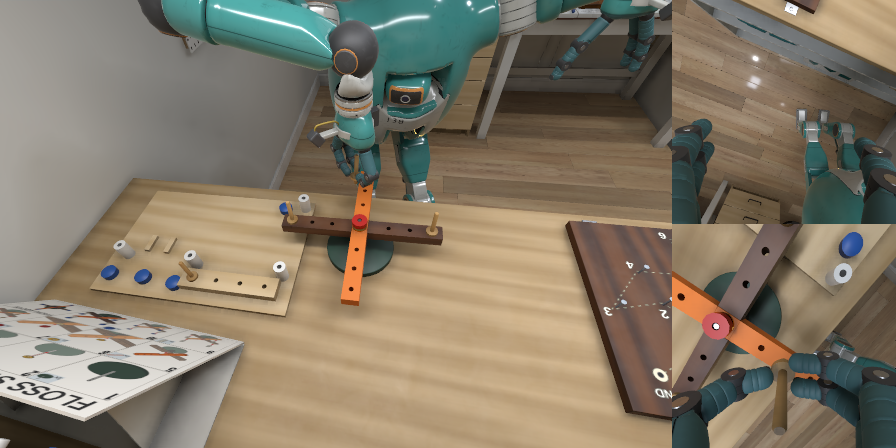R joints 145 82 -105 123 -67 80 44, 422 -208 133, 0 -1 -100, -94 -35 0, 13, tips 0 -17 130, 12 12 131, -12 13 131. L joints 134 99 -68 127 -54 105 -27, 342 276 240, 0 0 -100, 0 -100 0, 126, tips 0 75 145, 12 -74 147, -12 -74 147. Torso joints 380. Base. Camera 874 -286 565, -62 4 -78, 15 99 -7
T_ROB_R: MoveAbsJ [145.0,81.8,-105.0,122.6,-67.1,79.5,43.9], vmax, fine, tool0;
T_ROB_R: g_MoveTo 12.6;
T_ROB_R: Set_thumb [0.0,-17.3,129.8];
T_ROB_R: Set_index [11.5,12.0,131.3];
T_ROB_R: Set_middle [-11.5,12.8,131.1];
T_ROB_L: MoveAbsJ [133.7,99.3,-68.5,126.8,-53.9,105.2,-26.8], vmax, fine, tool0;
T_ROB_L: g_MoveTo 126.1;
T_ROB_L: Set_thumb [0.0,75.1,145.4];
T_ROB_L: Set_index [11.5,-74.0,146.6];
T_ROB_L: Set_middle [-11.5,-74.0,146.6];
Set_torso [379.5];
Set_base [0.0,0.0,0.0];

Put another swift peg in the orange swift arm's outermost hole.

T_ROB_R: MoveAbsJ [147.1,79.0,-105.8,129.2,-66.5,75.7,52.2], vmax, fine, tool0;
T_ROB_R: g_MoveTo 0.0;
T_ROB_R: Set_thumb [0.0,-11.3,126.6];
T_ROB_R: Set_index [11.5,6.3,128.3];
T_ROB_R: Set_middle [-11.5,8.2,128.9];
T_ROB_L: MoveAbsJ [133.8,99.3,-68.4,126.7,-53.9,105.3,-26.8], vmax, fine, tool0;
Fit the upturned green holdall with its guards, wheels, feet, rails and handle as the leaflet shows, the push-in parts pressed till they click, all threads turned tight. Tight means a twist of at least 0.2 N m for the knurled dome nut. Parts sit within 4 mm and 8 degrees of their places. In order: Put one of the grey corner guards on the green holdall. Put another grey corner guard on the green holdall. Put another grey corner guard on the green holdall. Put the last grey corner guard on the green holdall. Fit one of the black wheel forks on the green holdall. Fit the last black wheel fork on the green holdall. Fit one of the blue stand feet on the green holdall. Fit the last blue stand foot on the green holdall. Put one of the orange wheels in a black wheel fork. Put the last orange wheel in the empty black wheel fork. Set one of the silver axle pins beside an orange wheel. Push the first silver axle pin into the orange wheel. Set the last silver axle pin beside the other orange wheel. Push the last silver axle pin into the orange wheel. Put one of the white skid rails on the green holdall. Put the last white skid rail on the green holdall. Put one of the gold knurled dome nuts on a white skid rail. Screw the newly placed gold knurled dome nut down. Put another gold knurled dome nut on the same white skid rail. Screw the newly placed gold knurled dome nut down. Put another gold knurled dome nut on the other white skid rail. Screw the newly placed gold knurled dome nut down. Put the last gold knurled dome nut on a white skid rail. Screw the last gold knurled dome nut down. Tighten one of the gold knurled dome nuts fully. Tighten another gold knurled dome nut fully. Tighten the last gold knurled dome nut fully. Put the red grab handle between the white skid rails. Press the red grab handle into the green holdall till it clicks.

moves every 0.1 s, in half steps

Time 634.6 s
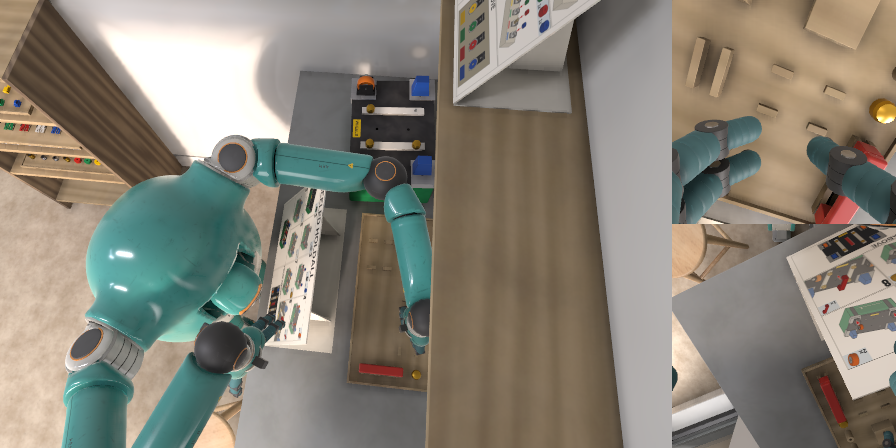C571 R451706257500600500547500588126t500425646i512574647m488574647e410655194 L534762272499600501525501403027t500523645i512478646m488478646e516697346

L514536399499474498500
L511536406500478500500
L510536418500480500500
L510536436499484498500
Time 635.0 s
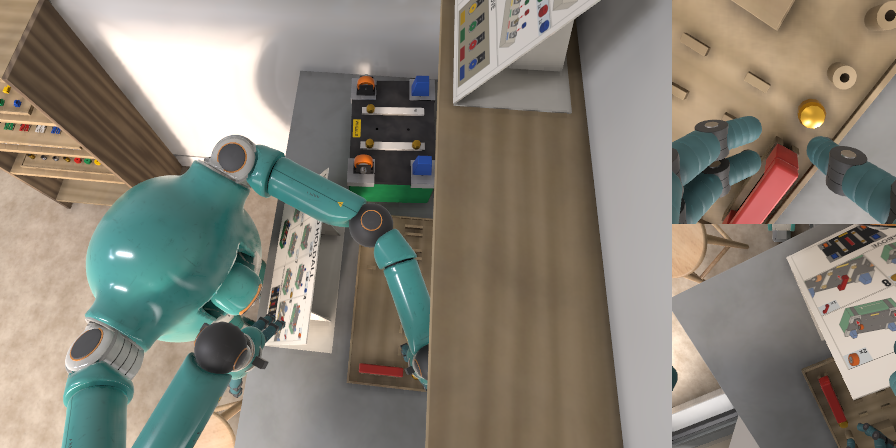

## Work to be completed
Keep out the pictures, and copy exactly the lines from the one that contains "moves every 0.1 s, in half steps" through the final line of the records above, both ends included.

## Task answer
moves every 0.1 s, in half steps

Time 634.6 s
C571 R451706257500600500547500588126t500425646i512574647m488574647e410655194 L534762272499600501525501403027t500523645i512478646m488478646e516697346

L514536399499474498500
L511536406500478500500
L510536418500480500500
L510536436499484498500
Time 635.0 s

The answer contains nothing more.